Aber all das führte nicht unbedingt dazu, dass wir eine Einheit bildeten, hier war jeder noch immer für sich selbst verantwortlich. Am Ende des Tages bist du immer allein.

Die Wächter achteten penibel darauf, dass sich niemand verbündete, denn das konnte Gefahr für ihre Macht bedeuten. Es könnte zu einem Aufstand führen.
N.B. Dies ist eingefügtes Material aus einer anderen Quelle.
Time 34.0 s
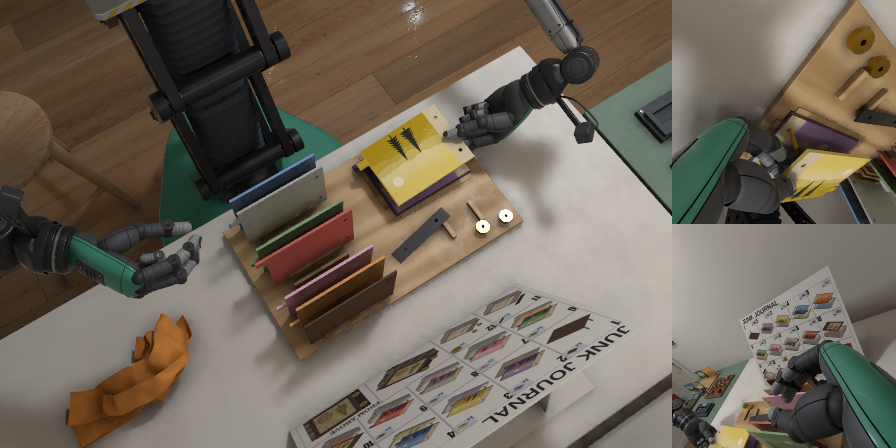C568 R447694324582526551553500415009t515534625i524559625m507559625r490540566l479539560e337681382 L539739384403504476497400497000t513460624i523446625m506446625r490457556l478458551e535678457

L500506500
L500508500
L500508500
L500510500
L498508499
„Los Mädels, nicht trödeln!" Drängte nun auch Evelyna. Müde folgte ich den anderen neun Frauen die morschen kleinen Treppchen hinauf zu den Minenschacht. Vor dem Loch blieben wir in einer Reihe stehen. Die Wachen waren schon aufgestellt und betrachteten uns mit ihren strengen Blicken. Einzeln wurden wir alle aufgerufen. Kontrolle wurde in jeglichen Bereichen ausgeführt. So konnte sichergestellt werden, dass niemand abhauen konnte. Selbst nachts wurden die kaputten Hütten bewacht. Nur wenige würden um diese Zeit versuchen zu verschwinden. Die Arbeit war in den Minen so hart, dass man nach vierzehn Stunden schuften, halb tot ins Bett fiel. Auch das war geschickt angestellt.


***

„Hier nimm, die Zeit ist fast um. Johnson macht gerade seine Patrouille in diese Richtung", drängte mich Millie. Keuchend bettete ich den toten Mann mit den roten Haaren in seinem Grab. Ruhe in Frieden, du hast es verdient und hart dafür gearbeitet, wünschte ich im Stillen. Dann schüttete ich schnell Erde auf den Körper. Schließlich versammelten wir uns alle mit Steinen um das Grab und legten unsere Gaben auf die frische Erde. Niemanden fiel auf, dass das alles hinter der Mine Gräber waren. Denn Steine lagen hier überall verstreut auf den Boden. „Was macht ihr da? Los an die Arbeit mit euch, Weiber!" brüllte in diesem Moment schon Johnson. Der Schichtleiter ließ sich hier also blicken. Dann musste etwas Außergewöhnliches passieren. Nur langsam rührten wir uns. Millie zog mich an der Taille vorwärts. „Schwingt eure Ärsche nach unten! Ich will Gold sehen bevor der König heute Nachmittag kommt! Macht schon ihr Nichtsnutze!" Ich schnappte nach Luft. Der König persönlich würde heute kommen? Aber was war geschehen? Ging es noch immer um die Diebstähle die wir Arbeiter angeblich getan hätten. Was nützte uns Gold und Edelsteine wenn wir Sklaven dieses Teufels waren? Geld hatte in der Welt der Wölfe keinen hohen Stellenwert wie bei Menschen. Für sie zählten andere Dinge. Dinge die ich lieber nicht näher erfahren wollte. Johnson waren wir wohl zu langsam, denn er zog seine Waffe. Sofort rannten wir fast den schmalen Weg zu der Minenöffnung und begaben uns wieder zu unserer Arbeit.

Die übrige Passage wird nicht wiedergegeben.